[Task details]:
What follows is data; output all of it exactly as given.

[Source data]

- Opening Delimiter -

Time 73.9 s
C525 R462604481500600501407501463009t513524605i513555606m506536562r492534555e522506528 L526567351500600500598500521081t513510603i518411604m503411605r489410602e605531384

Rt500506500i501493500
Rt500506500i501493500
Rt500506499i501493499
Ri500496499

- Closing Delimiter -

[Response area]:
Time 73.9 s
C525 R462604481500600501407501463009t513524605i513555606m506536562r492534555e522506528 L526567351500600500598500521081t513510603i518411604m503411605r489410602e605531384

Rt500506500i501493500
Rt500506500i501493500
Rt500506499i501493499
Ri500496499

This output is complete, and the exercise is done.